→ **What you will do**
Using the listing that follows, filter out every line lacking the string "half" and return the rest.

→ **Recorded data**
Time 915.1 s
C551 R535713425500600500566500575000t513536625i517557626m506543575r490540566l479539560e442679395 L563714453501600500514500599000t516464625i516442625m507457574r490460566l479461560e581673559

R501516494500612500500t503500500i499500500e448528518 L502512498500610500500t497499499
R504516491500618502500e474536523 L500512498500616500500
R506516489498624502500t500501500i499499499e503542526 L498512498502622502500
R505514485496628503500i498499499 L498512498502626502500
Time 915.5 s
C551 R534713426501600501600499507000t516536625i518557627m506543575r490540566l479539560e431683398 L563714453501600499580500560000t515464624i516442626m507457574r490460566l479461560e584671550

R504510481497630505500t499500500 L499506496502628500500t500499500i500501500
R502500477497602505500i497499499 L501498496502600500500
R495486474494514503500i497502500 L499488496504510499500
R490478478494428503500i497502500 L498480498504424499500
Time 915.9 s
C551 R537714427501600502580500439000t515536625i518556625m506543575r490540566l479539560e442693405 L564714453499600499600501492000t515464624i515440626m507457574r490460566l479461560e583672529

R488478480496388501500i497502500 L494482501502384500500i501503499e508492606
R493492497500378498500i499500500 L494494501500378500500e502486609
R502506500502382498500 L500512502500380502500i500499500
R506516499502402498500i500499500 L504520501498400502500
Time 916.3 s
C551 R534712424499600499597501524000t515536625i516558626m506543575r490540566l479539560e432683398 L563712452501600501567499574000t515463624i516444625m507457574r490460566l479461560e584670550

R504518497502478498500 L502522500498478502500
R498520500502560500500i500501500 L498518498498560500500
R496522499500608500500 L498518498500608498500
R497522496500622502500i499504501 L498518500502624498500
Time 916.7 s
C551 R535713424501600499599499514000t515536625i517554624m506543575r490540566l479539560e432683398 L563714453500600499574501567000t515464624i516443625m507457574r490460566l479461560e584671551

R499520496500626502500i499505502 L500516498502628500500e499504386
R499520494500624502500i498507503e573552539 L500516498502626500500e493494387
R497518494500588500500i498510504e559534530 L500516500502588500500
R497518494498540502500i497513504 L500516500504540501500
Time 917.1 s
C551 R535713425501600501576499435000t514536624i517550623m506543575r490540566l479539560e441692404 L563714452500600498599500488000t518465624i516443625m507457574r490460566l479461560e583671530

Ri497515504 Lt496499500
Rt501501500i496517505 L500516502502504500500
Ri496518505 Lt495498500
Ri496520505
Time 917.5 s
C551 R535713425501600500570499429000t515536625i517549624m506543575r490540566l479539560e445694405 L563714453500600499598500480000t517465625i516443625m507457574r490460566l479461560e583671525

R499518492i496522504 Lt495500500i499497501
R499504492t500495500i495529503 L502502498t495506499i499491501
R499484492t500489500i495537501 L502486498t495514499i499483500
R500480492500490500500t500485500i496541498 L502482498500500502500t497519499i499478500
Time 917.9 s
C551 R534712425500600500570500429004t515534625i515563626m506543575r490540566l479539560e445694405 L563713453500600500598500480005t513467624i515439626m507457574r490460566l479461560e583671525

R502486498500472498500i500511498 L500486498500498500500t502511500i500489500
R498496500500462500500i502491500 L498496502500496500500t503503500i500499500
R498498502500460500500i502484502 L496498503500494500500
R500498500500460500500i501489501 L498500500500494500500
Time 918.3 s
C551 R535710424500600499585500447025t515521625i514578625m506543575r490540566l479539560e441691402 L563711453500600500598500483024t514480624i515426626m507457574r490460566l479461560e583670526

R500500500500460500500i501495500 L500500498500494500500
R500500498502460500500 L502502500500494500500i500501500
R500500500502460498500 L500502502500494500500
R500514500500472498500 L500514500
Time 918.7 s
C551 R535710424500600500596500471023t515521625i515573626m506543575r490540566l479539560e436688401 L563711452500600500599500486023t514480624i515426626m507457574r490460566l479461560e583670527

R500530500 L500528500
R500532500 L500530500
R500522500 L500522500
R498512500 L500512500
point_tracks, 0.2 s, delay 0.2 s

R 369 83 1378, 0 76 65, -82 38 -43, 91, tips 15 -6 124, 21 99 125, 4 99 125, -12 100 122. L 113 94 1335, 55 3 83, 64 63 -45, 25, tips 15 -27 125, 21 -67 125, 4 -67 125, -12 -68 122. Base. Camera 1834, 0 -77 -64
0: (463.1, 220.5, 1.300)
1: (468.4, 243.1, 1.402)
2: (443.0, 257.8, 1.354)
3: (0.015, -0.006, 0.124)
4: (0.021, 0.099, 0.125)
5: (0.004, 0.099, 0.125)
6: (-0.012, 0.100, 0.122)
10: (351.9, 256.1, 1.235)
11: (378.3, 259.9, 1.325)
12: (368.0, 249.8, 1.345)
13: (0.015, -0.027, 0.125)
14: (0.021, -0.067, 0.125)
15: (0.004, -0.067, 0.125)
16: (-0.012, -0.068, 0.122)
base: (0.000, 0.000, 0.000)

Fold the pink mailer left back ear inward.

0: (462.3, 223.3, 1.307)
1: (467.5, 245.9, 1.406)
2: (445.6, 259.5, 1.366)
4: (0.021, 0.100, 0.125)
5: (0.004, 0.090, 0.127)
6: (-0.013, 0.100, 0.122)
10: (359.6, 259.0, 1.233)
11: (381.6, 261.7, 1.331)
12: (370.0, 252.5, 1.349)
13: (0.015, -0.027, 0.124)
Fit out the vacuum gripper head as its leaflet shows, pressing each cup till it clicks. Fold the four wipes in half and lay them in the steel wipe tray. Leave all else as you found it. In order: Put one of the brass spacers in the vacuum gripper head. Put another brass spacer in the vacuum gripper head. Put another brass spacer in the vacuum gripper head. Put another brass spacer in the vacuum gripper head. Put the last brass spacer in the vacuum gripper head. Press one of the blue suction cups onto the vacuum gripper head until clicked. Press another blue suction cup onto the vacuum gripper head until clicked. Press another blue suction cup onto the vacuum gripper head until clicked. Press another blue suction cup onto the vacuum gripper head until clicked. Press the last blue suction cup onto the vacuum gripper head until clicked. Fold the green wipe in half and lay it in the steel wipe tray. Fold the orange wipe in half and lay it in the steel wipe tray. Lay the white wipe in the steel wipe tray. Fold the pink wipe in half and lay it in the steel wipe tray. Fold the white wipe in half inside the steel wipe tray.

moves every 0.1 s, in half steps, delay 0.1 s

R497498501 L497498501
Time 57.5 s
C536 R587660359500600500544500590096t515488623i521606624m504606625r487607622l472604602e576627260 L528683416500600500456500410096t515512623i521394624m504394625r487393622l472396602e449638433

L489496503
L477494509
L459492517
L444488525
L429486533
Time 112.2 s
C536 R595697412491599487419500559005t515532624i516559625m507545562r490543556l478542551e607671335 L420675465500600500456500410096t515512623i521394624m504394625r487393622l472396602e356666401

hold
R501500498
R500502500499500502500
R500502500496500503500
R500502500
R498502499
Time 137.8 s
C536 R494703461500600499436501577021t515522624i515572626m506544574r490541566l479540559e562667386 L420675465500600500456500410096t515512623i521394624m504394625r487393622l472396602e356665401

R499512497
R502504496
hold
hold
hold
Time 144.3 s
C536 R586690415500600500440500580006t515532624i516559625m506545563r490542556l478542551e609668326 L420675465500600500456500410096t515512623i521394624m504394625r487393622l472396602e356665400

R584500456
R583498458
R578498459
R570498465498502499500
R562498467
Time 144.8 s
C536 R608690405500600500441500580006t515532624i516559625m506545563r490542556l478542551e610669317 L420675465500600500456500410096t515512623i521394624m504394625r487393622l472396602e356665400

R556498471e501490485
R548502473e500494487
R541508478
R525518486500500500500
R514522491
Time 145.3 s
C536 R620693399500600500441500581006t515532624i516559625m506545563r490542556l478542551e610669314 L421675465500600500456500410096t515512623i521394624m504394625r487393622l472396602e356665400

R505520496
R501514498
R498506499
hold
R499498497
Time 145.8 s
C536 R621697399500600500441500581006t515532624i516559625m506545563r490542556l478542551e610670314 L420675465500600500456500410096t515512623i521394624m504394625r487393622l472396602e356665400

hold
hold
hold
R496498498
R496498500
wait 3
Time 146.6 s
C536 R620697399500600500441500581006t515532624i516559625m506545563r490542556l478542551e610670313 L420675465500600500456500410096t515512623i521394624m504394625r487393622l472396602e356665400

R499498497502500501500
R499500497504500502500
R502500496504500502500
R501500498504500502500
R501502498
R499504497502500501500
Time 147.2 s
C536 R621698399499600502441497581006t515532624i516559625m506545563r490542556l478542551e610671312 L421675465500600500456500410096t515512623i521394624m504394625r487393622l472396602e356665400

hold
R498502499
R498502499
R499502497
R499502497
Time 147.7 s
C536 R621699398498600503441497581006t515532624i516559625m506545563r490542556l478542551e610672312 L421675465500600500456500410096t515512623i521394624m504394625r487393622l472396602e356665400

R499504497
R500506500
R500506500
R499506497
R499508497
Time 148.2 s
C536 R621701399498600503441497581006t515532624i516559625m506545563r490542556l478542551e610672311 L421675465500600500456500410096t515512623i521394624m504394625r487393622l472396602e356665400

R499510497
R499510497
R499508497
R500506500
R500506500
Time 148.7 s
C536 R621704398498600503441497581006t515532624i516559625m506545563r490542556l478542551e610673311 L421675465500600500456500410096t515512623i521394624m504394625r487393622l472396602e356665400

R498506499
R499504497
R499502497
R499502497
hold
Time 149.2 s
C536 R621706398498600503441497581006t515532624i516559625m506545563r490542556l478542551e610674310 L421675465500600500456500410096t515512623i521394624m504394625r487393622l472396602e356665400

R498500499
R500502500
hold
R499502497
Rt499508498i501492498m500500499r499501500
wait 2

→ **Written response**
Fit out the vacuum gripper head as its leaflet shows, pressing each cup till it clicks. Fold the four wipes in half and lay them in the steel wipe tray. Leave all else as you found it. In order: Put one of the brass spacers in the vacuum gripper head. Put another brass spacer in the vacuum gripper head. Put another brass spacer in the vacuum gripper head. Put another brass spacer in the vacuum gripper head. Put the last brass spacer in the vacuum gripper head. Press one of the blue suction cups onto the vacuum gripper head until clicked. Press another blue suction cup onto the vacuum gripper head until clicked. Press another blue suction cup onto the vacuum gripper head until clicked. Press another blue suction cup onto the vacuum gripper head until clicked. Press the last blue suction cup onto the vacuum gripper head until clicked. Fold the green wipe in half and lay it in the steel wipe tray. Fold the orange wipe in half and lay it in the steel wipe tray. Lay the white wipe in the steel wipe tray. Fold the pink wipe in half and lay it in the steel wipe tray. Fold the white wipe in half inside the steel wipe tray.
moves every 0.1 s, in half steps, delay 0.1 s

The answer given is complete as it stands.